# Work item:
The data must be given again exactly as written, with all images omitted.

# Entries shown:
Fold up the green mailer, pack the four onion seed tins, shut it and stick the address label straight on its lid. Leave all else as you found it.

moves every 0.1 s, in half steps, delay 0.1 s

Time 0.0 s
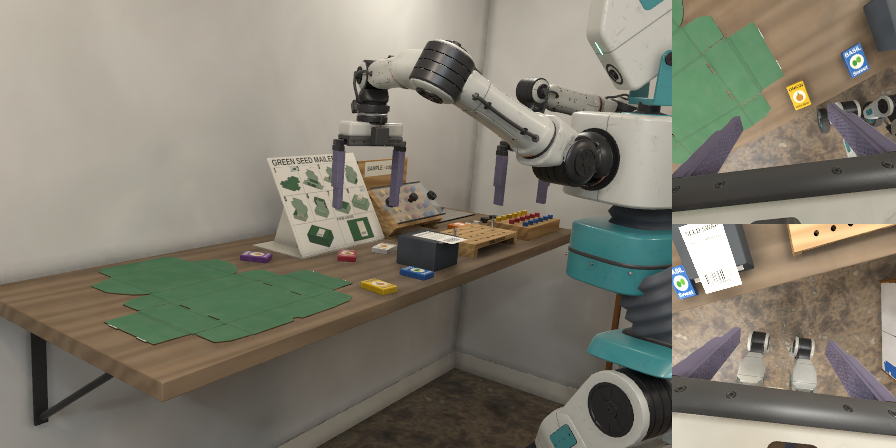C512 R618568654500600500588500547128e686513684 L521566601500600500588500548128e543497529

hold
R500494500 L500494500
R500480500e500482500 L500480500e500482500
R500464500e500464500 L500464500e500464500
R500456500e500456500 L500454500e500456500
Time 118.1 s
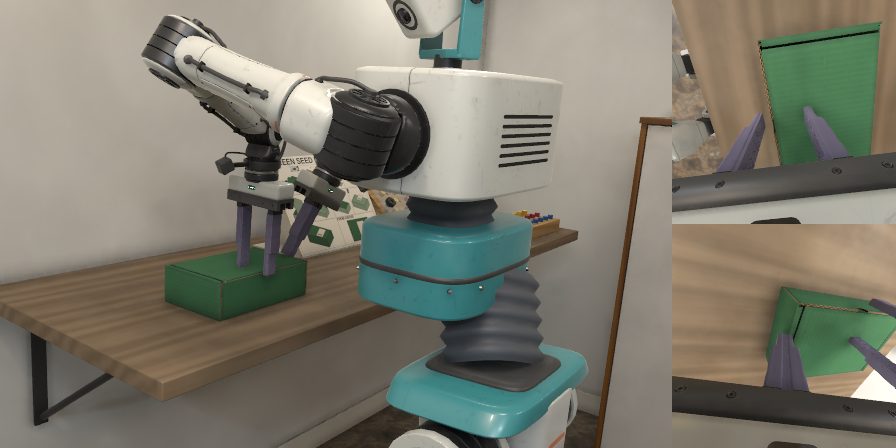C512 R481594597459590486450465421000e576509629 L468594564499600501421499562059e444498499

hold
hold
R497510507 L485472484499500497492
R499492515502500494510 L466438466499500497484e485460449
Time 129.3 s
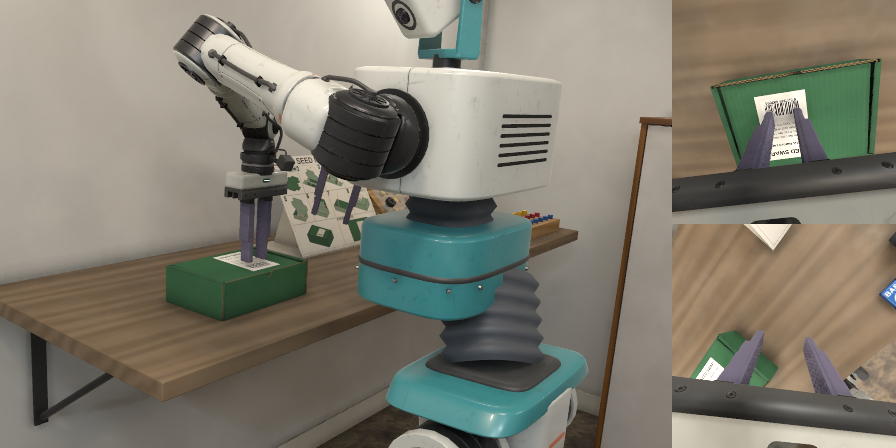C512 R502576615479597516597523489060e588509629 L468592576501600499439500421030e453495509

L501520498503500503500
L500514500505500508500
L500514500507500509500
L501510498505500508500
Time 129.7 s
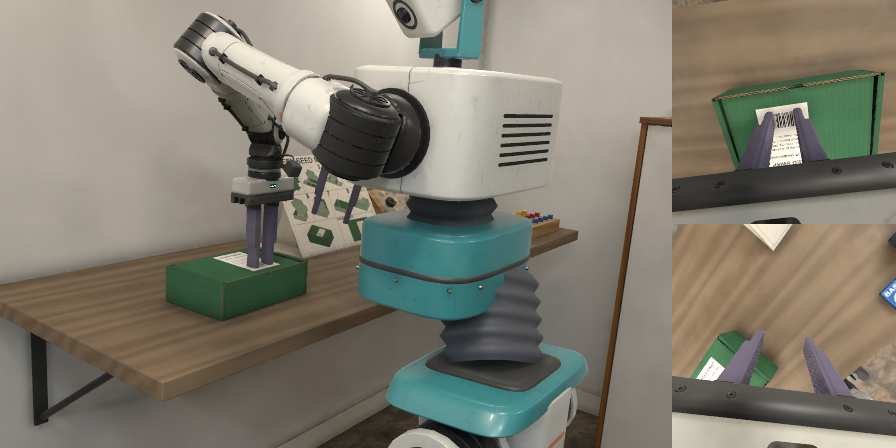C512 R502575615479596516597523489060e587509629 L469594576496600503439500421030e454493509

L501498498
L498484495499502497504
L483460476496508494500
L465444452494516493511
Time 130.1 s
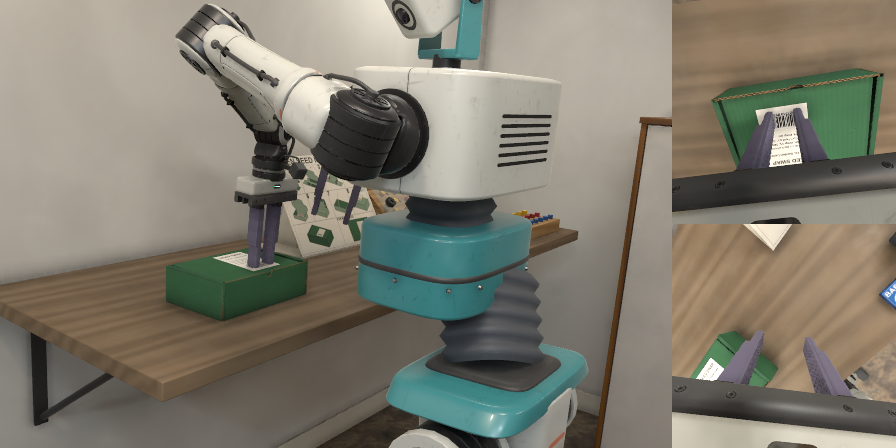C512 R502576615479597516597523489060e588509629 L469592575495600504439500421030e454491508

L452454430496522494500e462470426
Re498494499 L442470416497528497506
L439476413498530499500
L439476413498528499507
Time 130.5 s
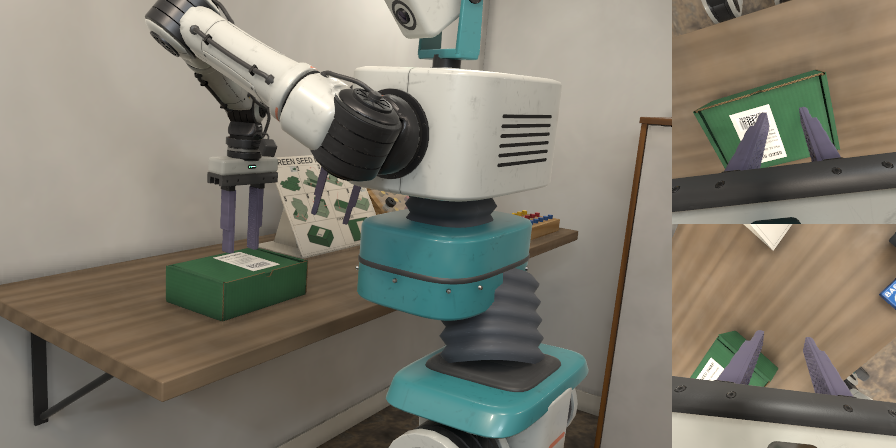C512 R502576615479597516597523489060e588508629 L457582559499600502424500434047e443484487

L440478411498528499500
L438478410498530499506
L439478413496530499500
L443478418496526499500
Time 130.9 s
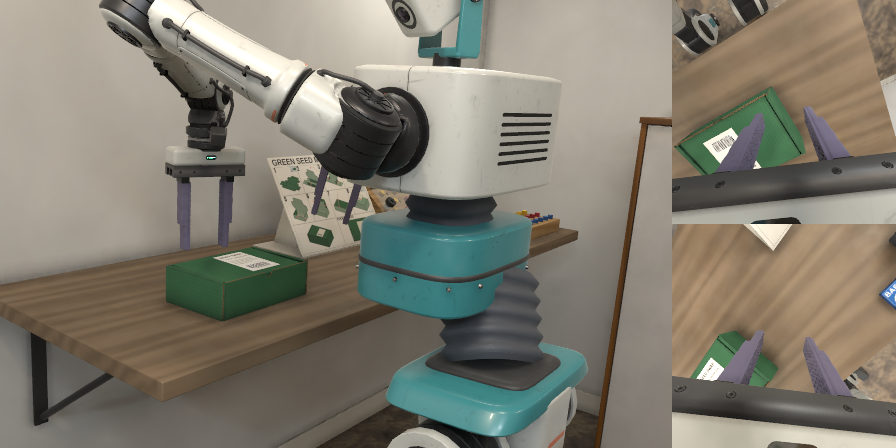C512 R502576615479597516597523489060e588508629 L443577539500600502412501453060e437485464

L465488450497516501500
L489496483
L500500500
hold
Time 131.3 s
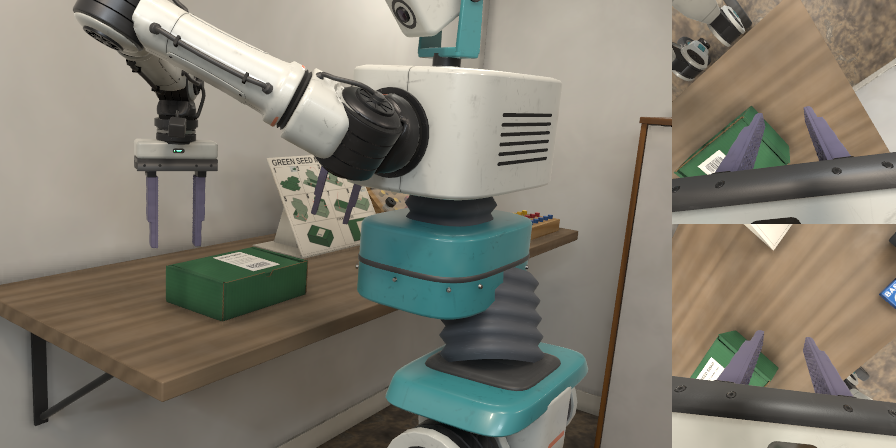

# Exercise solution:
Fold up the green mailer, pack the four onion seed tins, shut it and stick the address label straight on its lid. Leave all else as you found it.

moves every 0.1 s, in half steps, delay 0.1 s

Time 0.0 s
C512 R618568654500600500588500547128e686513684 L521566601500600500588500548128e543497529

hold
R500494500 L500494500
R500480500e500482500 L500480500e500482500
R500464500e500464500 L500464500e500464500
R500456500e500456500 L500454500e500456500
Time 118.1 s
C512 R481594597459590486450465421000e576509629 L468594564499600501421499562059e444498499

hold
hold
R497510507 L485472484499500497492
R499492515502500494510 L466438466499500497484e485460449
Time 129.3 s
C512 R502576615479597516597523489060e588509629 L468592576501600499439500421030e453495509

L501520498503500503500
L500514500505500508500
L500514500507500509500
L501510498505500508500
Time 129.7 s
C512 R502575615479596516597523489060e587509629 L469594576496600503439500421030e454493509

L501498498
L498484495499502497504
L483460476496508494500
L465444452494516493511
Time 130.1 s
C512 R502576615479597516597523489060e588509629 L469592575495600504439500421030e454491508

L452454430496522494500e462470426
Re498494499 L442470416497528497506
L439476413498530499500
L439476413498528499507
Time 130.5 s
C512 R502576615479597516597523489060e588508629 L457582559499600502424500434047e443484487

L440478411498528499500
L438478410498530499506
L439478413496530499500
L443478418496526499500
Time 130.9 s
C512 R502576615479597516597523489060e588508629 L443577539500600502412501453060e437485464

L465488450497516501500
L489496483
L500500500
hold
Time 131.3 s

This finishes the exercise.